January 06, 2019 Winter 2019

Getting to Know Commissioner Howard Bye-Torre

Howard is Of Counsel with the firm Stoel Rives LLP in the firm's Seattle office, where he assistts business, governmental and church clients with their employee benefits legal needs.  Howard is serving his third and final year as an ABA SOGI Commissioner.

Howard, what led to your involvement in LGBTQ2 Advocacy?

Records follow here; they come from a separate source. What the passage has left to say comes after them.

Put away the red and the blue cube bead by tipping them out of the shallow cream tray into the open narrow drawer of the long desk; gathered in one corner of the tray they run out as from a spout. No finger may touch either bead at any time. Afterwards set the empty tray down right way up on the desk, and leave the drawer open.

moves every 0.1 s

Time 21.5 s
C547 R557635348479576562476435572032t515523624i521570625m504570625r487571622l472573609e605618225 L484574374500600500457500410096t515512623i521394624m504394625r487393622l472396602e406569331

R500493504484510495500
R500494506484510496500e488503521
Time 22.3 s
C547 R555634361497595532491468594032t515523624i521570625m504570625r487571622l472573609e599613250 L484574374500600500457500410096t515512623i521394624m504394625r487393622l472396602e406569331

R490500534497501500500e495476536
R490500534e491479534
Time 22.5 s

HBT: I first became involved in the movement to allow for same sex marriage and domestic partnerships from the time we first moved to Washington 11 years ago. That involvement included raising money for ballot propositions for marriage equality.   
I have always had an interest in marriage equality because of the impact it has on health plans and the availability of health benefits for same sex couples. For me, that’s personal and professional. My personal interest is as a gay man and for the benefit of my family and friends.

What led to SOGI and becoming a Commissioner?

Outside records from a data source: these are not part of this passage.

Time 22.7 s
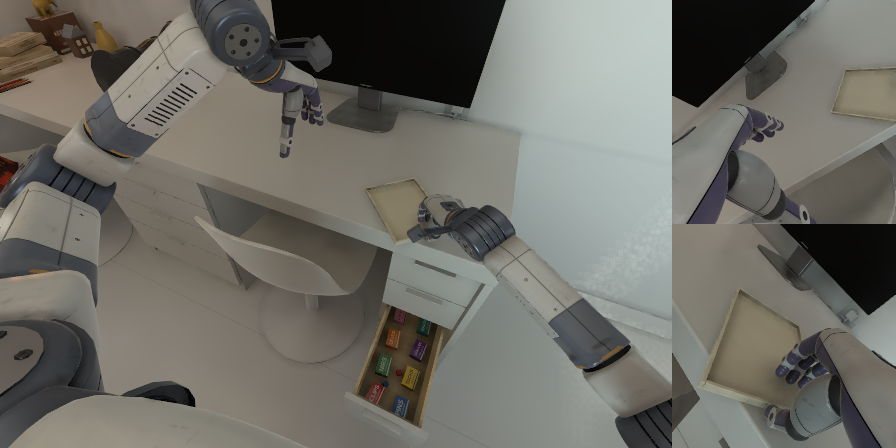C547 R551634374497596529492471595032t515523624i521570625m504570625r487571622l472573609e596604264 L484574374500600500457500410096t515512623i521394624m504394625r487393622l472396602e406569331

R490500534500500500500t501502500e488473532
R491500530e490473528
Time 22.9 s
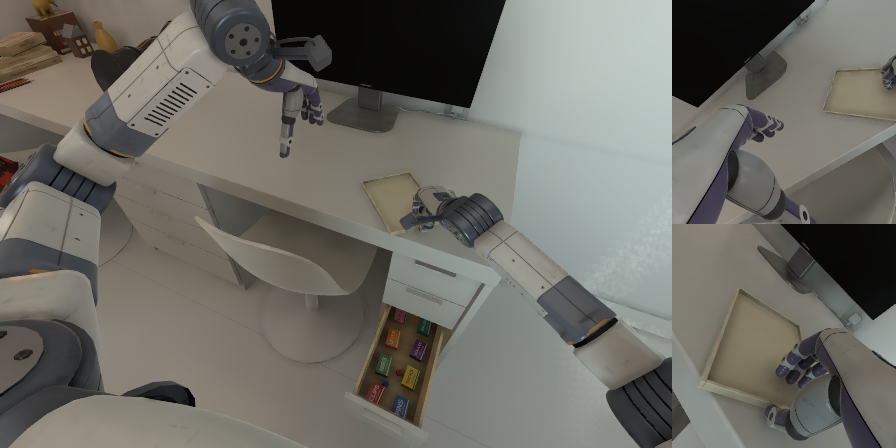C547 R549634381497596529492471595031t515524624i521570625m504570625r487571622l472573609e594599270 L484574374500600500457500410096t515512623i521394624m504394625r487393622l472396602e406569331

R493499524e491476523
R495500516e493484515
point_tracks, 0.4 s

HBT: I have been active in the Health Law Section for many years and served as the liaison to SOGI from the Health Law Section. I was then appointed to the SOGI Commission. I have also served on the editorial board of the ABA Health Lawyer publication for 12 years.  

What Accomplishments from your work on the Commission are most important to you and give you a sense of pride?

HBT: I enjoy utilizing my expertise in how to provide employee benefits for employees and their same sex partners. I am proud of that work.  I co-authored a book on employee benefits for domestic partners prior to the recognition of marriage equality by the U.S. Supreme Court. Most of my clients wanted to provide benefits for same sex partners of employees, and I have enjoyed working with them to provide that.  It has been a joy to work in a part of the country where that expertise is valued by my clients.

Howard, I see your undergraduate degree is in piano performance.  Tell me about that.

HBT: I grew up in Scarville, a tiny farming community in Iowa, with a population of 90, and started piano lessons in the 4th grade. I have now been a church musician for almost 50 years. I have really enjoyed that as an avocation in addition to being a lawyer. There are a lot of similarities. Music involves recognizing patterns and involves logic and problem-solving skills. Lawyering involves much of the same problem-solving as music.  Music can be a creative outlet apart from the practice of law, and it can be a lot of fun.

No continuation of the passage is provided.